要するに、仮に社会一般の了解が得られたとしても、それですぐに当該技術が用いられて安全の確保された生食用食肉が出まわる、という風にはならない訳ですよね。設備的な問題もあるでしょう。
にも拘わらず、現状としては、そういう技術がある事自体が恐らく周知されていない有様です。こういう有望なやり方がある、と知らしめ、それなら、と了解され、それでやっと実際の具体的な方法が検討される、というプロセスを辿るべきなのに、最初の段階にも至っていないと。
業界の人々は、この辺をどの程度周知させようと試みているのでしょう。マスメディアを通じて知らせるなりしている? 現段階では、ほとんど「これしか無い」と言って良いくらいのものなのですよね? 多分これくらいしか無いけれど、まだどの程度有効なのか未知の所がある、というもの。
なら、そういうものがある、と周知して社会の同意を得るべきではないでしょうか。もし本当に、安全な物を提供したいと考えるのならば。そうしないと「始まらない」のでは?
放射線照射というやり方について、今の日本では放射能や放射線に対する強い思い入れや思い込みがあるだろうから抵抗があるのではないか……みたいな見方もあるようですが、そんな事を、教える前に言ったってしょうが無いでしょう(懸念はしても良いが、だからと言って知らせる事に消極的になっては始まらない)。だって、他に有望な方法は無いのですよね。だったら、きちんと情報を提供して一般の判断を仰ぐのが筋ではないだろうか、と思うのです。それをしておかないと、研究も進めにくいでしょう。仮に、研究や実験が先行して知見が集まり、安全が充分確保出来るものだと結論されたとしても、その後で心理的に忌避されては元も子も無いのだから、そういう心理的な反発を覚悟した上で、「今の内に」社会に問う必要があると考えます。
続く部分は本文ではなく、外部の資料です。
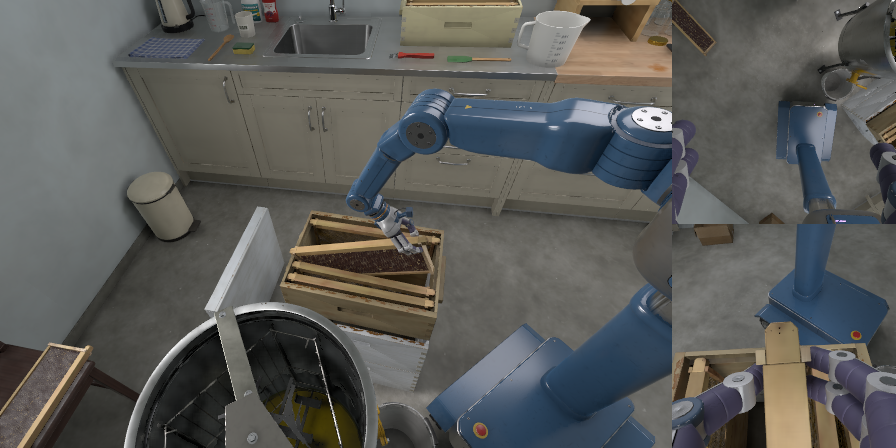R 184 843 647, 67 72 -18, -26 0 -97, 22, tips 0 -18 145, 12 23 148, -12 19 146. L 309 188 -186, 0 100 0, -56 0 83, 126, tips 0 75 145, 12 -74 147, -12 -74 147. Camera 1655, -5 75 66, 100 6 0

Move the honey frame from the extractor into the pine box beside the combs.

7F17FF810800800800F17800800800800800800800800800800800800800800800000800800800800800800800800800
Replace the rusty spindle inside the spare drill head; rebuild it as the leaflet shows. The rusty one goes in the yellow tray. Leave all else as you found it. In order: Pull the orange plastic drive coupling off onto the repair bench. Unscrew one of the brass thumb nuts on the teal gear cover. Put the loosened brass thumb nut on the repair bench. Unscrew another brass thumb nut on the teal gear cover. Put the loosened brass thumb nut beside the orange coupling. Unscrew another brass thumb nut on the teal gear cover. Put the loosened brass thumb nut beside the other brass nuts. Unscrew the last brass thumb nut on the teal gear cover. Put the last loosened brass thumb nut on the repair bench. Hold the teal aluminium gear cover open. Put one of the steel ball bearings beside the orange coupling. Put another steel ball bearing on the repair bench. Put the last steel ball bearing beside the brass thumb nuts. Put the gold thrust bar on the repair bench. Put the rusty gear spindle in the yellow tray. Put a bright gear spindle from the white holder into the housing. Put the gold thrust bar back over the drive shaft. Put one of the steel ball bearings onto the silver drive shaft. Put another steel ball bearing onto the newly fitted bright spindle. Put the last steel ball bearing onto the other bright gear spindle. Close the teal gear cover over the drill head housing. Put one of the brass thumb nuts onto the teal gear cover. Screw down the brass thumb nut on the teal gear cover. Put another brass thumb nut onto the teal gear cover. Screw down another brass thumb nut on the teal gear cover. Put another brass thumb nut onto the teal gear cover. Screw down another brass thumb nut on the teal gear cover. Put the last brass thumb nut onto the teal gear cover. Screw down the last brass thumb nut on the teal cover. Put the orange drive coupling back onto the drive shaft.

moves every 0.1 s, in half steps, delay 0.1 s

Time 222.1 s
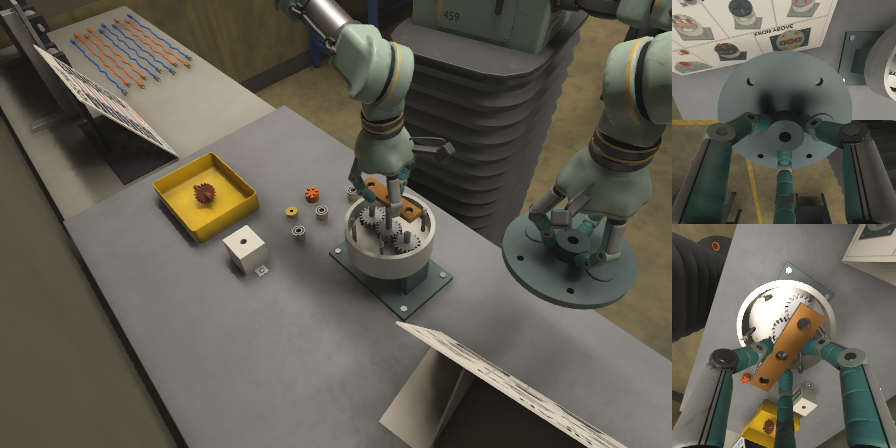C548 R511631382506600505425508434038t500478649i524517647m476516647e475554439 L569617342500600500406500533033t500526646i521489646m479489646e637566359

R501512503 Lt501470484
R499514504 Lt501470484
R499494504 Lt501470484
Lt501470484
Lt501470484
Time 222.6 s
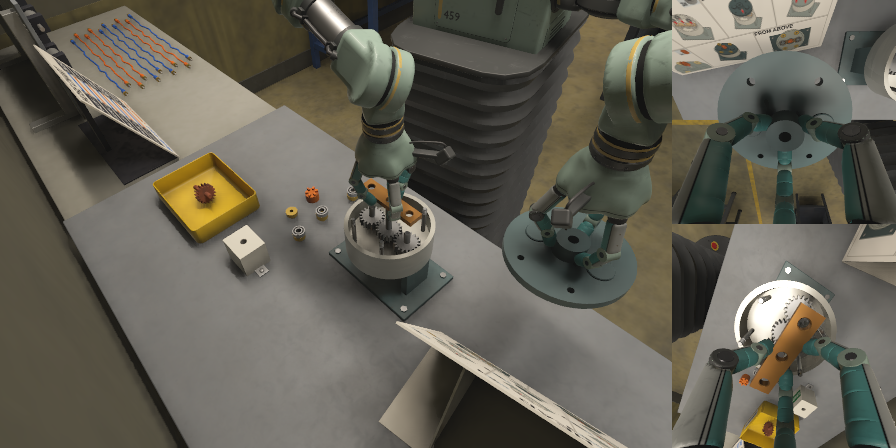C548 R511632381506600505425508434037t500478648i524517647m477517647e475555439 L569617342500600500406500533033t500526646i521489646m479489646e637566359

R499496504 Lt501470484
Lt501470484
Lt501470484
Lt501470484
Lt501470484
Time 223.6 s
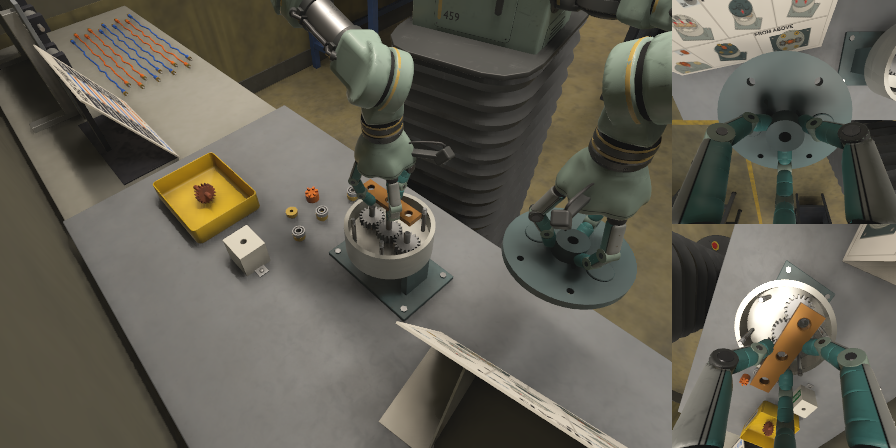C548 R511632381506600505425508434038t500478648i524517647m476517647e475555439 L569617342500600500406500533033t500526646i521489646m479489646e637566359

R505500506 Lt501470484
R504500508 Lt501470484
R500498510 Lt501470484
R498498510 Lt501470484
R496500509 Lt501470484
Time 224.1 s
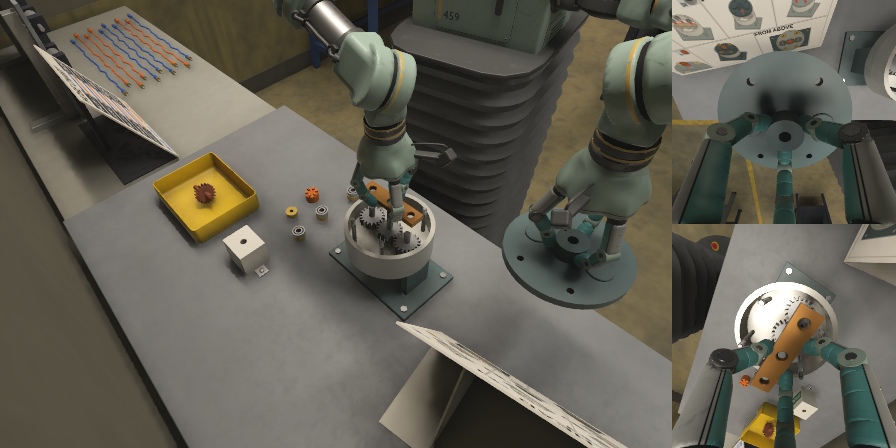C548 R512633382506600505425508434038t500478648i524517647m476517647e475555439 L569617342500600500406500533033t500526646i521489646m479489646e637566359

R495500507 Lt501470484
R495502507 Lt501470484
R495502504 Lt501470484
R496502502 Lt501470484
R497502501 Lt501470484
「食べたい」と思う側も勉強が必要でしょう。安全確保のためのコスト増大による値上がりも甘受すべきでしょう。ただ「好き嫌い」のみで食品安全に関する規制についてものを言うべきでは無いと思います。単に、美味い物を安く食わせろ規制は嫌だ、と言うのは虫が良すぎる要求です。ある程度価格は上がっても良い、安全を確保する技術を適用して、場合によっては食味に影響が出る事も受け容れる、くらいの構えでいるべきではないでしょうか。